Iroquois Amphitheater presents
Gilbert & Sullivan's H.M.S. Pinafore

Review by Rachel White

Entire contents are copyright © 2012 Rachel White. All rights reserved.


Robert McFarland & John Youngblood in H.M.S. Pinafore.
Photo courtesy of Iroqupis Amphitheatdf.

The program of H.M.S. Pinafore warns and apologizes in advance for the “earworms”; apology accepted. I have been singing “Now I’m the ruler of the Queen’s navy” in the Queen’s English for twenty-four hours straight. Once it’s in your head, it won’t leave. The songs are so catchy and fun that you replay them in your head for your own amusement. 

H.M.S. Pinafore is an old-style musical, one of the earliest by Gilbert & Sullivan; and you get the sense when watching the show that a transition is happening from opera to modern musical theater. It feels as though the writers are finding their way in a new kind of art form. Within the first few minutes I felt a little transported, as though stepping back to the 1870s to watch a play. There were the rich costumes, heavily made-up nobleman, well-trained operatic voices, and the presentational style that made the piece feel like something for another century. The stage was the deck of a ship, and it felt as though the audience was an extension of that ship. During one scene, crickets suddenly started calling and I felt like I was out on the ocean.
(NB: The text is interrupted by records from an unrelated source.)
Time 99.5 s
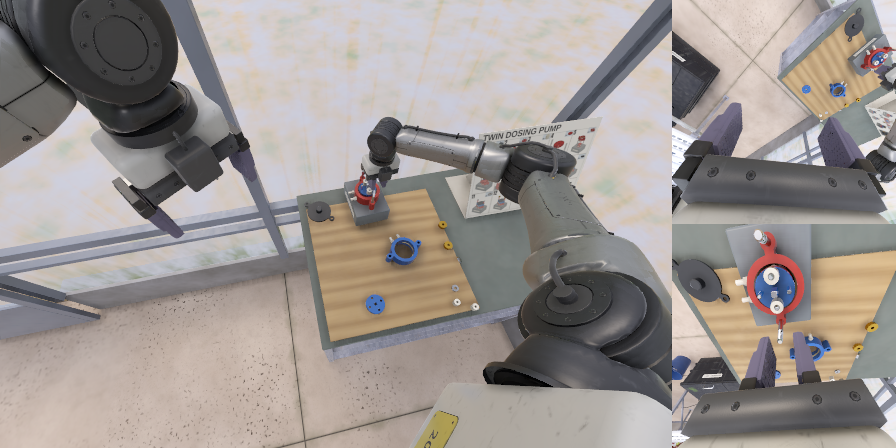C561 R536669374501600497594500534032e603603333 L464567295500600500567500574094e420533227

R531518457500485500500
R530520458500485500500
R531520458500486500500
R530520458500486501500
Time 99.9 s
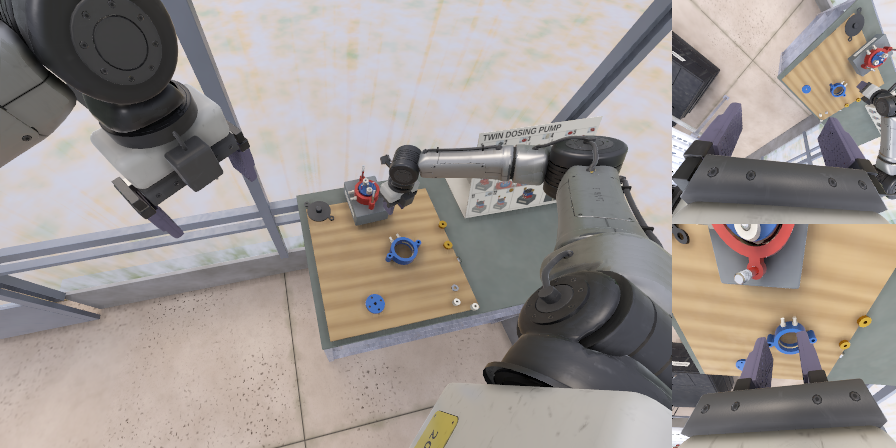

The story, of course, takes place on the British naval vessel the H.M.S. Pinafore (Her Majesty’s Ship) and tells of the love story between the nobly-born Josephine (Abigail Baily Maupin) and the low-born able seaman Ralf (Tony Pursley). Of course, they are star crossed. There is much singing and hijinks to keep the lovers apart and bring them back together. It is a thin plot, with not a great deal of action; and it feels as though the dialogue is there only to move the singing along, like the writers haven’t quite figured out how to use it. The performances, however, are wonderful and truly sell the show. 

Abigail Bailey-Maupin & Tony Purcell in H.M.S. Pinafore.
Photo courtesy of Iroquois Amphitheater.

Abigail Baily Maupin as Josephine is charming with her cheerful soprano. She had strong chemistry with John Youngblood, who also gave a solid performance as her father, Captain Corcoran. Other notables included Dick Dead Eye (Gregory Maupin), who is great physically with his hunchback, and dry humor. There is one moment where Ralf loses his chance with the beautiful Josephine, and Dick gallantly gestures to the plank from which Ralf is to jump as though it were the best solution. This kind of quirkiness and physical commitment keeps the play moving. Robert McFarland as the excessively anal and arrogant Sir Joseph was the perfect parody of the stuffy stereotypical English gentlemen.

This isn’t necessarily the kind of work I personally find touching. I like plays that are a little less tongue-in-cheek and a little more emotional. But a vibrant set, nautical romance, Victorian wit, trickery, shocking revelations, powerful operatic voices and coolness in the air that suggests the end of summer could win anyone over. The producers even provided online access to the libretto (in the old days the libretto would have been available to buy) so that the audience members could follow along on their smart phones. What a good, sweet ending to the summer.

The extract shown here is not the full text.